Team Structures
Projects should begin with a preparation phase, which may also be your pilot phase with the data vendor. Instructions should be carefully made with a lot of communication between the project manager and research team. A small team of experienced annotators should use these instructions to create the first set of completed tasks, which are then reviewed by the PM & research team.
Use this first batch of tasks to iterate on the instructions. These tasks then become the first set of benchmark tasks, which you’ll test future onboarded annotators on. You’d give new annotators these tasks and expect the answers to be nearly the same, this way you can immediately score an annotator’s performance on the benchmark before allowing them to work on real tasks. Additionally you should periodically give benchmarks to annotators to test for continued adherence to the instructions.

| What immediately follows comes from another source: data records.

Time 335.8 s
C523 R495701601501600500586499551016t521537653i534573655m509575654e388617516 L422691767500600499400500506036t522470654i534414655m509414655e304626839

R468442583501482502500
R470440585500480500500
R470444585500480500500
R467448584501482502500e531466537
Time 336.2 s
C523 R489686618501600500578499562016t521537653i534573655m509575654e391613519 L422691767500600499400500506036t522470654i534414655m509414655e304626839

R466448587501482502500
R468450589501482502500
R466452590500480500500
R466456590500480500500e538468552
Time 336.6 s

Some data vendors operate mostly flat hierarchies for their projects. At micro1 we’ve learned that placing annotators and their reviewers into a single team or “pod” has several benefits:
- People know who their manager is.
- Pod Leads feel responsible for upskilling their annotators.

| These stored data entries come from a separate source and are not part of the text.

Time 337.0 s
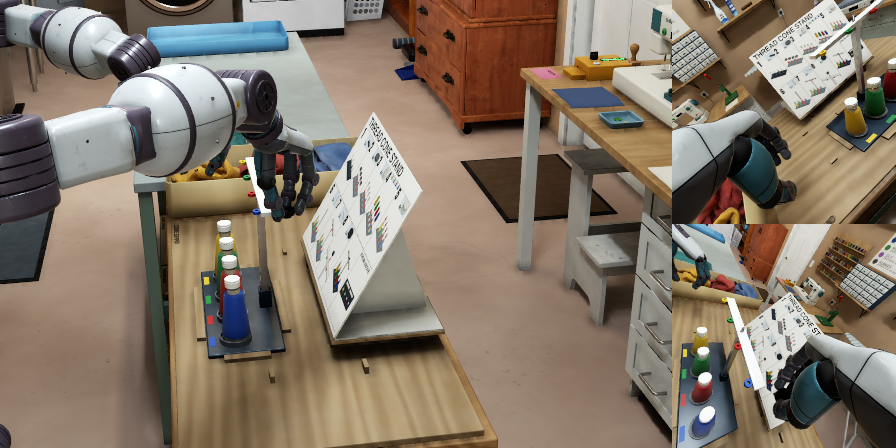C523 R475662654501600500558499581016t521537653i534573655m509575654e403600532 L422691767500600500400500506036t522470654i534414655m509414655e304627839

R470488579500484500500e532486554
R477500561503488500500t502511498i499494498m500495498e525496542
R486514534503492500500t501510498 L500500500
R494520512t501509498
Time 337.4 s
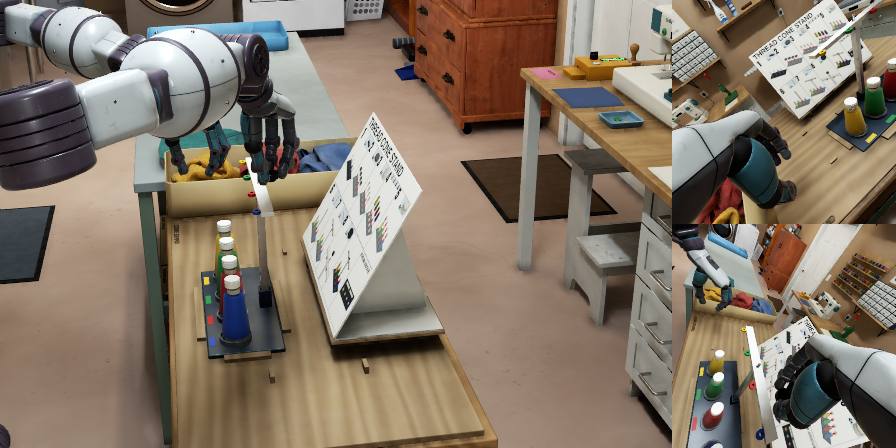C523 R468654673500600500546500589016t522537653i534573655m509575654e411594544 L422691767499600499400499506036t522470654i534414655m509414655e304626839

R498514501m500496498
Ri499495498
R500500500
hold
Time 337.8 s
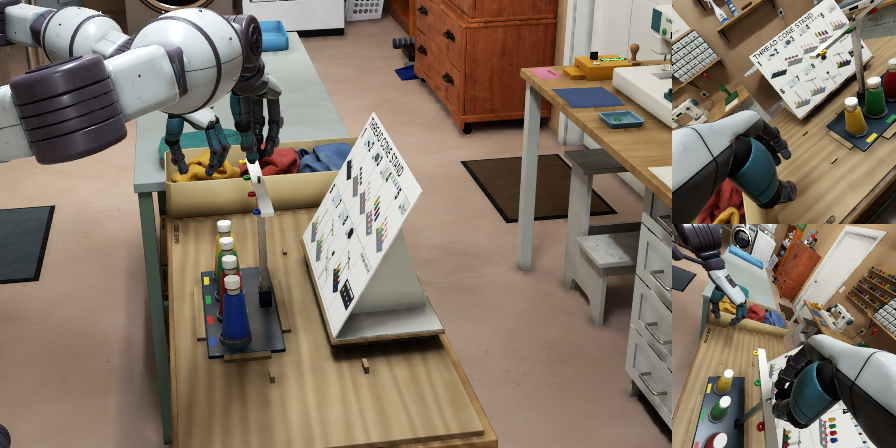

- Annotators feel more comfortable asking for clarification within their pods.
- Since everyone in the pod has the same specialization, pods can stay together between projects.
- Annotators can take feedback from their pod’s reviewers more constructively.

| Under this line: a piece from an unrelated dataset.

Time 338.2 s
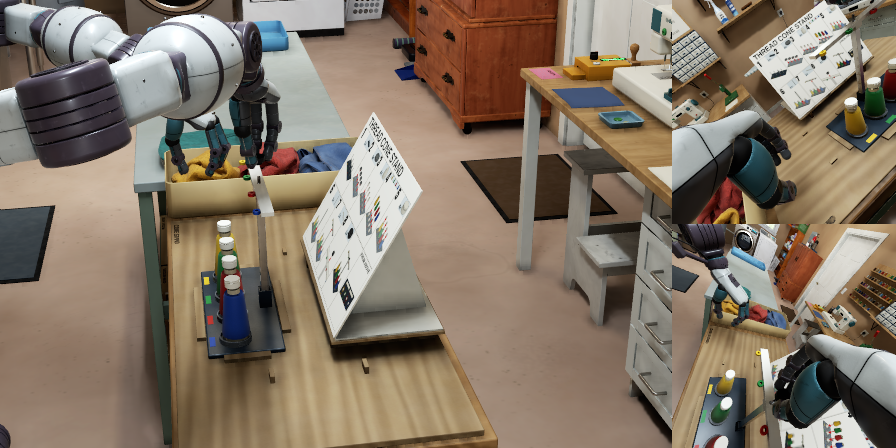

At micro1, pods are composed of 10 annotators, 5 reviewers, and a pod lead. This pod lead may either be a senior reviewer or a member of micro1’s Client Success team. Pod sizes can also vary, but a good rule of thumb is that the pod lead should be able to recall the name of every annotator in their pod. If the pod is too large, the pod lead may not be able to efficiently manage and track the progress of their annotators.
While research teams don’t need to be familiar with their data vendor’s internal team structures, they should be aware that different structures can lead to different incentives and project outcomes and they should feel comfortable inquiring about this when selecting a data vendor.